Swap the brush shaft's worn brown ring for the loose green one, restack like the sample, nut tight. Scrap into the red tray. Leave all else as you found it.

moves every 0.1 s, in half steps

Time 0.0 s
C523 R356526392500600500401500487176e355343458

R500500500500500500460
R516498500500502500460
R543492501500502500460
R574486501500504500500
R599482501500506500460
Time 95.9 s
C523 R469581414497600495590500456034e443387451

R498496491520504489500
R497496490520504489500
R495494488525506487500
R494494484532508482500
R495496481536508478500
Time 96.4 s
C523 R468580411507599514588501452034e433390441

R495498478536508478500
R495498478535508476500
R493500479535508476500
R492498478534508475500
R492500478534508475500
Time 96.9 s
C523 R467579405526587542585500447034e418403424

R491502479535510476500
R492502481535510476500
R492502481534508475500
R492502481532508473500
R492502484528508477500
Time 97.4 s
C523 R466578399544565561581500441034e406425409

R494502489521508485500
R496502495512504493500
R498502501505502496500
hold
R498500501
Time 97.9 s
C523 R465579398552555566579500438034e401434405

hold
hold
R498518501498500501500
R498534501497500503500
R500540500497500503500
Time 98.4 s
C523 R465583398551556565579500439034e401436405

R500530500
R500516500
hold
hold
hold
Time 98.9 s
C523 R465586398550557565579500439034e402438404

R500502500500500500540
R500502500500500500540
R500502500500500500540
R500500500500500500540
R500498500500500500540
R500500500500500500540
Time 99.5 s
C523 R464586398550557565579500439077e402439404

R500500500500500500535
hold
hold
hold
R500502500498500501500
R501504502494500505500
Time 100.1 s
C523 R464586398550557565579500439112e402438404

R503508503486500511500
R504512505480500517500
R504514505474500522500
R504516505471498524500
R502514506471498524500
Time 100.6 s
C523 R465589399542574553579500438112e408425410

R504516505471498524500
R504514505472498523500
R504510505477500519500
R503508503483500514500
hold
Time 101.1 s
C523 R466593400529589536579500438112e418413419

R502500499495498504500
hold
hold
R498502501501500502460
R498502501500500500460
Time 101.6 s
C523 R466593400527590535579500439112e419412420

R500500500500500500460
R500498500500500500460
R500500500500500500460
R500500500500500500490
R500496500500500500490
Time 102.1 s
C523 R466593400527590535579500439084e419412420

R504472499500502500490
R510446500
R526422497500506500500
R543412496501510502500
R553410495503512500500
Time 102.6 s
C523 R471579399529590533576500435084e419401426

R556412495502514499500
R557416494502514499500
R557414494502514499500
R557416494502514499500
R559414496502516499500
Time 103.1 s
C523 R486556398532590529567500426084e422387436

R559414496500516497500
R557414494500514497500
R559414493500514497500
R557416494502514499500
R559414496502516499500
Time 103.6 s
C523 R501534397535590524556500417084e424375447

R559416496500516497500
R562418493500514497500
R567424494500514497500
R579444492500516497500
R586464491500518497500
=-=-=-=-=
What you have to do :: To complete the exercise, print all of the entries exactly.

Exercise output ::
Swap the brush shaft's worn brown ring for the loose green one, restack like the sample, nut tight. Scrap into the red tray. Leave all else as you found it.

moves every 0.1 s, in half steps

Time 0.0 s
C523 R356526392500600500401500487176e355343458

R500500500500500500460
R516498500500502500460
R543492501500502500460
R574486501500504500500
R599482501500506500460
Time 95.9 s
C523 R469581414497600495590500456034e443387451

R498496491520504489500
R497496490520504489500
R495494488525506487500
R494494484532508482500
R495496481536508478500
Time 96.4 s
C523 R468580411507599514588501452034e433390441

R495498478536508478500
R495498478535508476500
R493500479535508476500
R492498478534508475500
R492500478534508475500
Time 96.9 s
C523 R467579405526587542585500447034e418403424

R491502479535510476500
R492502481535510476500
R492502481534508475500
R492502481532508473500
R492502484528508477500
Time 97.4 s
C523 R466578399544565561581500441034e406425409

R494502489521508485500
R496502495512504493500
R498502501505502496500
hold
R498500501
Time 97.9 s
C523 R465579398552555566579500438034e401434405

hold
hold
R498518501498500501500
R498534501497500503500
R500540500497500503500
Time 98.4 s
C523 R465583398551556565579500439034e401436405

R500530500
R500516500
hold
hold
hold
Time 98.9 s
C523 R465586398550557565579500439034e402438404

R500502500500500500540
R500502500500500500540
R500502500500500500540
R500500500500500500540
R500498500500500500540
R500500500500500500540
Time 99.5 s
C523 R464586398550557565579500439077e402439404

R500500500500500500535
hold
hold
hold
R500502500498500501500
R501504502494500505500
Time 100.1 s
C523 R464586398550557565579500439112e402438404

R503508503486500511500
R504512505480500517500
R504514505474500522500
R504516505471498524500
R502514506471498524500
Time 100.6 s
C523 R465589399542574553579500438112e408425410

R504516505471498524500
R504514505472498523500
R504510505477500519500
R503508503483500514500
hold
Time 101.1 s
C523 R466593400529589536579500438112e418413419

R502500499495498504500
hold
hold
R498502501501500502460
R498502501500500500460
Time 101.6 s
C523 R466593400527590535579500439112e419412420

R500500500500500500460
R500498500500500500460
R500500500500500500460
R500500500500500500490
R500496500500500500490
Time 102.1 s
C523 R466593400527590535579500439084e419412420

R504472499500502500490
R510446500
R526422497500506500500
R543412496501510502500
R553410495503512500500
Time 102.6 s
C523 R471579399529590533576500435084e419401426

R556412495502514499500
R557416494502514499500
R557414494502514499500
R557416494502514499500
R559414496502516499500
Time 103.1 s
C523 R486556398532590529567500426084e422387436

R559414496500516497500
R557414494500514497500
R559414493500514497500
R557416494502514499500
R559414496502516499500
Time 103.6 s
C523 R501534397535590524556500417084e424375447

R559416496500516497500
R562418493500514497500
R567424494500514497500
R579444492500516497500
R586464491500518497500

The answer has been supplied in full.